O evento é realizado desde segunda-feira (4/5), no Theatro Net, em São Paulo (SP) e reúne 20 especialistas de 14 países entre seus debatedores.

O painel reuniu como palestrantes Sol Picciotto, da Law School/Lancaster University, e Andres Emilio Knobel, da Tax Justice Network. A coordenação foi feita por Rafael Georges, da Oxfam Brasil, e teve como debatedora Clair Maria Hickmann, do Instituto de Justiça Fiscal (IJF).  
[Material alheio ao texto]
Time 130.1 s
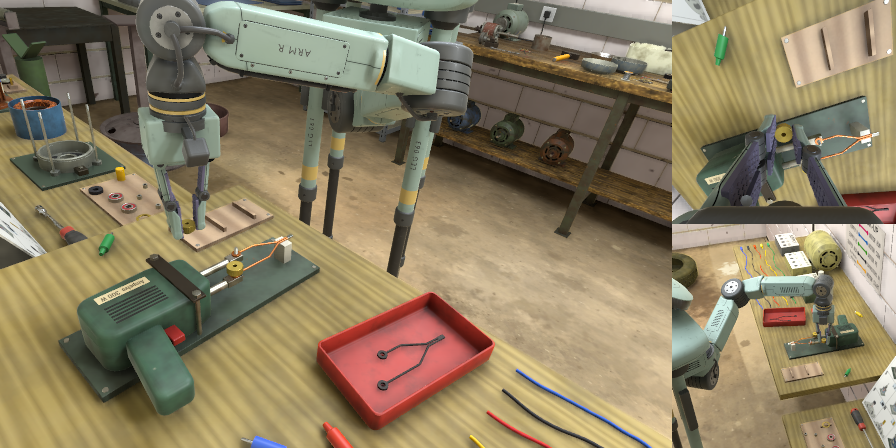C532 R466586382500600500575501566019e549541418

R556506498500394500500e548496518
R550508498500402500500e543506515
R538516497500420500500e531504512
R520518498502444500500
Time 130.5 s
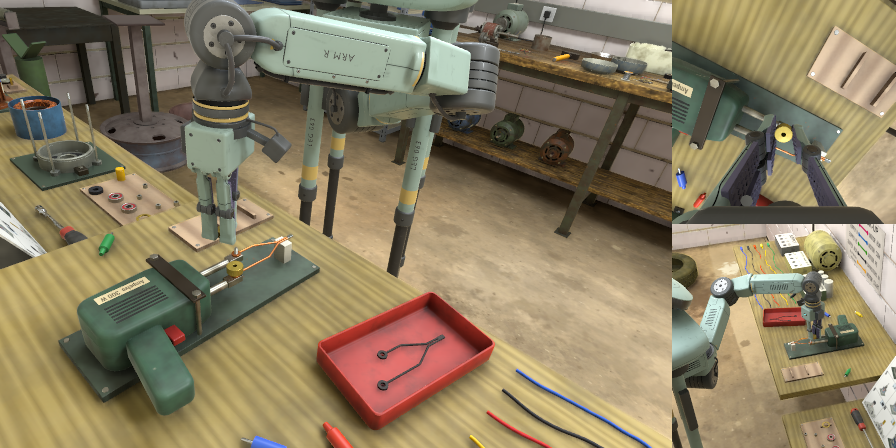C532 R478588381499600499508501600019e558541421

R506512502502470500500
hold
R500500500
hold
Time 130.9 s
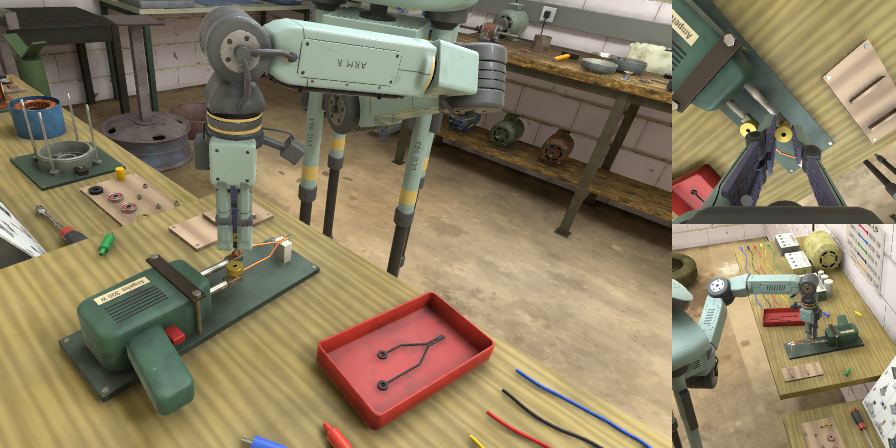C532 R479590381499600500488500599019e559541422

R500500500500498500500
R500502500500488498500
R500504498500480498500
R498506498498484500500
“O tema deste painel é de enorme relevância no contexto da reforma tributária. Os paraísos fiscais são válvulas de escape para super ricos e reforçam desigualdades no Brasil e no mundo. Precisamos observar que existe um contexto internacional que exerce enorme pressão sobre os moldes de tributações nacionais”, destaca Rafael Georges. O especialista afirmou que US$ 500 bilhões são evadidos anualmente por empresas no âmbito global, de acordo com recente relatório da Oxfam.  

O professor Sol Picciotto traçou o histórico sobre a tributação internacional e os sistemas fiscais existentes, além de abordar a questão da evasão e elisão fiscal, e relatou esforços que estão sendo feitos para reformar esses sistemas. “Existe um tratado internacional e regras definidas pela OCDE (Organização para a Cooperação e Desenvolvimento Econômico) para tentar uma regulação das transações financeiras. Mas precisamos lidar com o problema de evasão e elisão fiscal no contexto da economia digital. Os países estão tentando lidar com novos problemas de métodos de transferência de preços”, destacou.

Segundo o especialista, atualmente, não lidamos apenas com jurisdições, como as ilhas e os paraísos fiscais, mas com a relação simbiótica que os grandes centros financeiros, como Cingapura e Nova Iorque, desenvolveram com as políticas de offshore. “A própria Suiça e as Ilhas Cayman, passaram a ter um foco grande no sigilo corporativo entre as suas transações financeiras. E somente nos últimos 30 anos foi que começamos a estudar isso de forma mais aprofundada. Agora vemos isso nas manchetes de jornais em todo o mundo”, destacou Picciotto.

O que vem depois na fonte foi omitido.